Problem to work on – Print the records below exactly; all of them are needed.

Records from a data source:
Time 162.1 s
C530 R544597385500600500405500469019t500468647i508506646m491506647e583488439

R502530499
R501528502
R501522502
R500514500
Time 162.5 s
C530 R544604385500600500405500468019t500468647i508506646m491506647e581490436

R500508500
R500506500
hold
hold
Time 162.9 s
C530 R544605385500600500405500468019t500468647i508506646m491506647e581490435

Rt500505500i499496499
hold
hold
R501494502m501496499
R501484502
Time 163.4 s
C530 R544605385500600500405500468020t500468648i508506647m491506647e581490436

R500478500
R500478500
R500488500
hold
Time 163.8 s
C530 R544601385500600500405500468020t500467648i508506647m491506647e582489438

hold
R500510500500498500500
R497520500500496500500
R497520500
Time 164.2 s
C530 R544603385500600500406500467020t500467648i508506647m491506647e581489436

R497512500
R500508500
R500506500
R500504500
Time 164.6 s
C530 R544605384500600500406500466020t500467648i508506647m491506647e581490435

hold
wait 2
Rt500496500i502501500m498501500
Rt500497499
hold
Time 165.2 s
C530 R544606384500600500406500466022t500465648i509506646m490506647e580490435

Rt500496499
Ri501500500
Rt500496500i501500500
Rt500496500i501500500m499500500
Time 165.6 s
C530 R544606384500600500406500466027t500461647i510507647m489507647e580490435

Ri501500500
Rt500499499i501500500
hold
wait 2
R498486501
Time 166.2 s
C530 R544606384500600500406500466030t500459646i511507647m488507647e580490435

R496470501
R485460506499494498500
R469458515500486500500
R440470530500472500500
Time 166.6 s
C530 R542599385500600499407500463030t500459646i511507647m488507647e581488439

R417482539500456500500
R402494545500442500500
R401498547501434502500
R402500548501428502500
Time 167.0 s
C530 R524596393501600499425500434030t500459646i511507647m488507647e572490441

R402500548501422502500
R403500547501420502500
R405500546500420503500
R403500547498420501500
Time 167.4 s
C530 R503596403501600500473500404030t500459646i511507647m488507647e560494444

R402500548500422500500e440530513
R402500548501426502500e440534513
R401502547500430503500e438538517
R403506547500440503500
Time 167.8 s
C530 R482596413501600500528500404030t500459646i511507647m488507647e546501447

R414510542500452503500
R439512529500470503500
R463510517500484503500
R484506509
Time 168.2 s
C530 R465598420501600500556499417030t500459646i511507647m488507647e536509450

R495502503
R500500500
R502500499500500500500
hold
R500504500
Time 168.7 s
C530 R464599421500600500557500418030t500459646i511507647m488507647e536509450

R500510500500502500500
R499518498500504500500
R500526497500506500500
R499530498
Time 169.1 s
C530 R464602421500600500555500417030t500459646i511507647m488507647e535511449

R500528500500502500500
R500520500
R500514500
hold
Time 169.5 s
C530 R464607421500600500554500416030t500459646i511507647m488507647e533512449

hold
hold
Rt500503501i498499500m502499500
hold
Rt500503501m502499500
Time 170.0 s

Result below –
Time 162.1 s
C530 R544597385500600500405500469019t500468647i508506646m491506647e583488439

R502530499
R501528502
R501522502
R500514500
Time 162.5 s
C530 R544604385500600500405500468019t500468647i508506646m491506647e581490436

R500508500
R500506500
hold
hold
Time 162.9 s
C530 R544605385500600500405500468019t500468647i508506646m491506647e581490435

Rt500505500i499496499
hold
hold
R501494502m501496499
R501484502
Time 163.4 s
C530 R544605385500600500405500468020t500468648i508506647m491506647e581490436

R500478500
R500478500
R500488500
hold
Time 163.8 s
C530 R544601385500600500405500468020t500467648i508506647m491506647e582489438

hold
R500510500500498500500
R497520500500496500500
R497520500
Time 164.2 s
C530 R544603385500600500406500467020t500467648i508506647m491506647e581489436

R497512500
R500508500
R500506500
R500504500
Time 164.6 s
C530 R544605384500600500406500466020t500467648i508506647m491506647e581490435

hold
wait 2
Rt500496500i502501500m498501500
Rt500497499
hold
Time 165.2 s
C530 R544606384500600500406500466022t500465648i509506646m490506647e580490435

Rt500496499
Ri501500500
Rt500496500i501500500
Rt500496500i501500500m499500500
Time 165.6 s
C530 R544606384500600500406500466027t500461647i510507647m489507647e580490435

Ri501500500
Rt500499499i501500500
hold
wait 2
R498486501
Time 166.2 s
C530 R544606384500600500406500466030t500459646i511507647m488507647e580490435

R496470501
R485460506499494498500
R469458515500486500500
R440470530500472500500
Time 166.6 s
C530 R542599385500600499407500463030t500459646i511507647m488507647e581488439

R417482539500456500500
R402494545500442500500
R401498547501434502500
R402500548501428502500
Time 167.0 s
C530 R524596393501600499425500434030t500459646i511507647m488507647e572490441

R402500548501422502500
R403500547501420502500
R405500546500420503500
R403500547498420501500
Time 167.4 s
C530 R503596403501600500473500404030t500459646i511507647m488507647e560494444

R402500548500422500500e440530513
R402500548501426502500e440534513
R401502547500430503500e438538517
R403506547500440503500
Time 167.8 s
C530 R482596413501600500528500404030t500459646i511507647m488507647e546501447

R414510542500452503500
R439512529500470503500
R463510517500484503500
R484506509
Time 168.2 s
C530 R465598420501600500556499417030t500459646i511507647m488507647e536509450

R495502503
R500500500
R502500499500500500500
hold
R500504500
Time 168.7 s
C530 R464599421500600500557500418030t500459646i511507647m488507647e536509450

R500510500500502500500
R499518498500504500500
R500526497500506500500
R499530498
Time 169.1 s
C530 R464602421500600500555500417030t500459646i511507647m488507647e535511449

R500528500500502500500
R500520500
R500514500
hold
Time 169.5 s
C530 R464607421500600500554500416030t500459646i511507647m488507647e533512449

hold
hold
Rt500503501i498499500m502499500
hold
Rt500503501m502499500
Time 170.0 s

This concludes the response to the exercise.